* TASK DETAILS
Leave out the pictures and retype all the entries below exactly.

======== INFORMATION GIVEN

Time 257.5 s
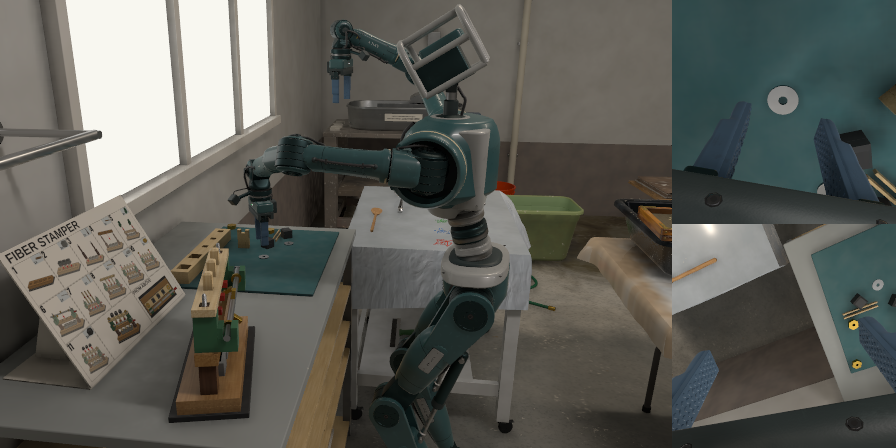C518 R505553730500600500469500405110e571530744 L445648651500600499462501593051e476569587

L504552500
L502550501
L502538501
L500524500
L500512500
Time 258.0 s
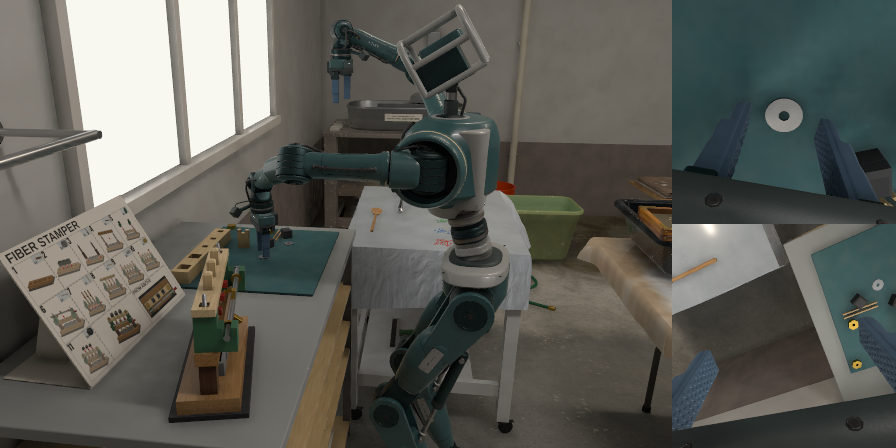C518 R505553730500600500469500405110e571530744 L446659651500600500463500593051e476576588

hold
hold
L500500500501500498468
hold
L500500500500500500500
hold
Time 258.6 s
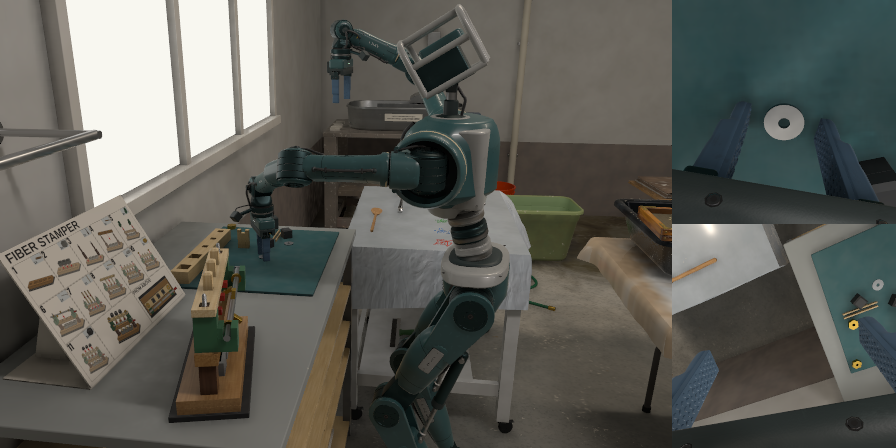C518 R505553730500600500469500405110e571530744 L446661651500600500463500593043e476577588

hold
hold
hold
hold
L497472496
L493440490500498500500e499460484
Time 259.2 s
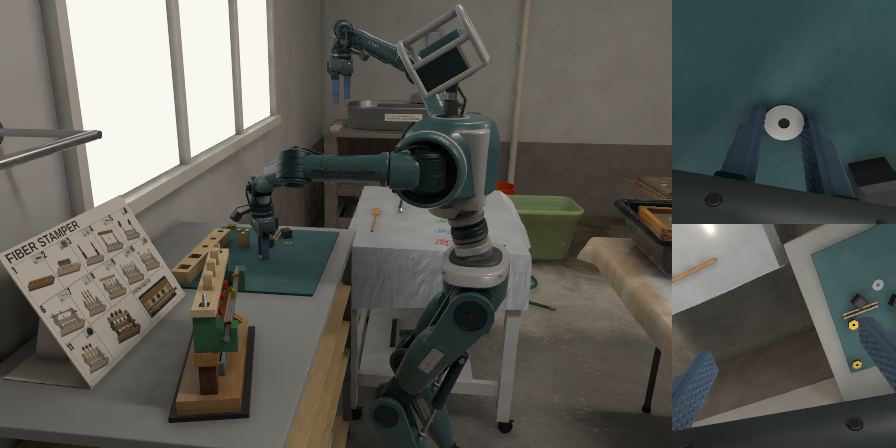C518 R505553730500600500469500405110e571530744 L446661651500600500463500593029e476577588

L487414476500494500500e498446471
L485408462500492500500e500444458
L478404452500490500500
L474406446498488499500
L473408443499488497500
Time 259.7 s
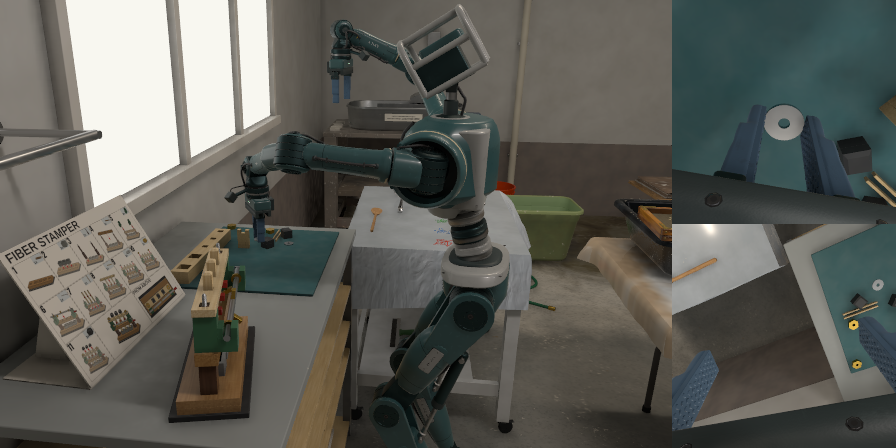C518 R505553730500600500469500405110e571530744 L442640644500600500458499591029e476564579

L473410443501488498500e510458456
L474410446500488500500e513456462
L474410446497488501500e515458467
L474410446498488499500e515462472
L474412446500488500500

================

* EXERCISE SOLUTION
Time 257.5 s
C518 R505553730500600500469500405110e571530744 L445648651500600499462501593051e476569587

L504552500
L502550501
L502538501
L500524500
L500512500
Time 258.0 s
C518 R505553730500600500469500405110e571530744 L446659651500600500463500593051e476576588

hold
hold
L500500500501500498468
hold
L500500500500500500500
hold
Time 258.6 s
C518 R505553730500600500469500405110e571530744 L446661651500600500463500593043e476577588

hold
hold
hold
hold
L497472496
L493440490500498500500e499460484
Time 259.2 s
C518 R505553730500600500469500405110e571530744 L446661651500600500463500593029e476577588

L487414476500494500500e498446471
L485408462500492500500e500444458
L478404452500490500500
L474406446498488499500
L473408443499488497500
Time 259.7 s
C518 R505553730500600500469500405110e571530744 L442640644500600500458499591029e476564579

L473410443501488498500e510458456
L474410446500488500500e513456462
L474410446497488501500e515458467
L474410446498488499500e515462472
L474412446500488500500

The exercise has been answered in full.